カルロス・ゴーン氏との出会い

グローバルに向かう言語


今月から日経新聞の「私の履歴書」欄で、日産自動車社長のカルロス・ゴーン氏の履歴紹介が始まっているが、生まれも育ちも、何度も地球を半周するようなダイナミックな移住で改めて驚かされる。
生まれはレバノン(後から要確認)で、特に幼少期を過ごしたのがブラジルの奥地も奥地、アマゾン河の支流端、ボリビアと接するような地(ロンド―ニャ地方、ポルトベーリョ)だったこと。 子供時代に悪い水を飲んで命に掛かるような大病をし、故郷のベイルート(要確認)に戻ったり、結婚してまたベイルートに戻ったり、読んでいる方が覚えられないくらい。 そして大学時代はフランスで過ごしたなど、日本人の地理感覚からするととんでもない「国際感覚」の持ち主であることが分かった。
これでは当時、「これからの日本のオリジナル・デザインとは何か」、などと考えていた頭脳とはほとんど整合性が取れないのは当たり前だ。

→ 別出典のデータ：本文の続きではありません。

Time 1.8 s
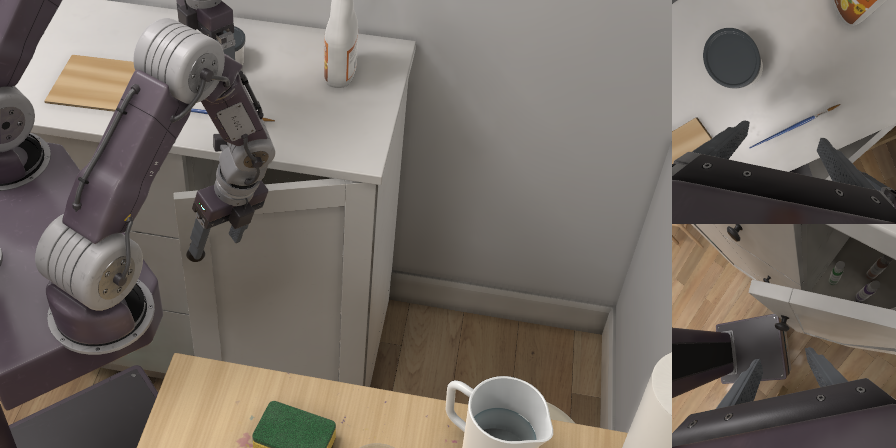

当時とは、2003年(平成15)か4年(正確な年月日は後から調べて記載)に、ゴーン氏をお招きしてセミナーを開催したことがあり、400人位集まったのだ。(*)  さすがにすごい集客力。 各企業の上層部や、声を掛けても来てくれた事の無い経産省の幹部までが出席していた。
彼に認められていた中村史郎さんなど、日産自動車のデザイン部の協力があったからだが、その時の印象がどうも明確でない。 というのもゴーン氏は早口の英語でまくし立てるように喋り、どうも通訳が追い付かなかったからのように思う。
要点としては、国際化の時代であり各国の事情に合わせたデザイン戦略を立てるべきだ、という趣旨だったと思うが、こちらも、まさかゴーン氏が講演に協力してくれるとは思っていなかった節もあり、少なからず慌てていたこともあった。 経歴や考え方の要点を押さえておかなかったのだ。 話して頂くだけで有難く、「何を話しますか?」 などと前もって聞くような状態ではなかったこともある。
というのもゴーン氏は当時から分刻みで忙しく、予定に組み込んで貰えてことだけでもありがたいこと、と言われていたからだ。



彼は大学で研究中にミシュラン(タイヤ・メーカー)に誘われ就職し、思いがあった育ちのブラジルに戻るが、そこでの成果を買われて、今度はアメリカ支社行を頼まれる。
アメリカ(サウスカロライナ州グリーンビル)での経営に対する落差体験はいい勉強になったようだ。
「短期な利益を重視する米国流の経営と欧州の同族企業的な長期経営はどこかで折り合う必要があった。米国は新しい時代を模索する場の最前線だった。文化の融合とはつまり、互いを尊重し合うことである」(1月8日記事)


日本人で、ここまで世界を渡り歩いてきた経営者はさすがにほとんどいないのではないか。
グローバリゼーションが問題になっている時にゴーン氏自身がグローバル体質だから、 何が問題なのかわからない、 と言うかもしれない。 レバノン語(要確認)、フランス語、英語を自由に話せるようだが、日本語はどうなのだろう。 日本語は国際情報交流に必要ないと思っていれば、今でも話せないかもしれない。
日本語で考え、日本語でしか発言出来ない日本人は、置いてきぼりにされつつある。
また当時(今でもそうだろうが) ゴーン氏以外に、 デザイナーの要請に出てきてくれた日本人トップ経営者がいただろうか。
講演が終わって私と軽く握手した後、ゴーン氏は会場を出て行った。 通路まで見送ったら、秘書らしい若い日本人女性が4人ほど待ち受けていて、英語で次の予定のことについて資料を見せ立ち話をし始めた。 一人が、私に向かって 「次の予定の時間が無いのですよ」 と言い、次には皆が駆け出した。